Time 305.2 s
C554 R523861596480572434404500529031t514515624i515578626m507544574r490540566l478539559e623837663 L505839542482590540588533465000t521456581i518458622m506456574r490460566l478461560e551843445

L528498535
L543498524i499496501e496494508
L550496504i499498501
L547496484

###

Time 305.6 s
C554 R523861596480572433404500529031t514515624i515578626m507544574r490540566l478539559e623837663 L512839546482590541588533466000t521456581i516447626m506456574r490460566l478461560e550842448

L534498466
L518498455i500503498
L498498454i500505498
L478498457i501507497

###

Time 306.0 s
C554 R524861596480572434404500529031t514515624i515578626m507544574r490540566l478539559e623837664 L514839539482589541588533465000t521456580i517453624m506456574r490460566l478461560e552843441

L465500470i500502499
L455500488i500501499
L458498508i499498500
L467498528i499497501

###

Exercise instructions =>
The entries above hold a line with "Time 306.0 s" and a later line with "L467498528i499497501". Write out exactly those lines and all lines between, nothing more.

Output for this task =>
Time 306.0 s
C554 R524861596480572434404500529031t514515624i515578626m507544574r490540566l478539559e623837664 L514839539482589541588533465000t521456580i517453624m506456574r490460566l478461560e552843441

L465500470i500502499
L455500488i500501499
L458498508i499498500
L467498528i499497501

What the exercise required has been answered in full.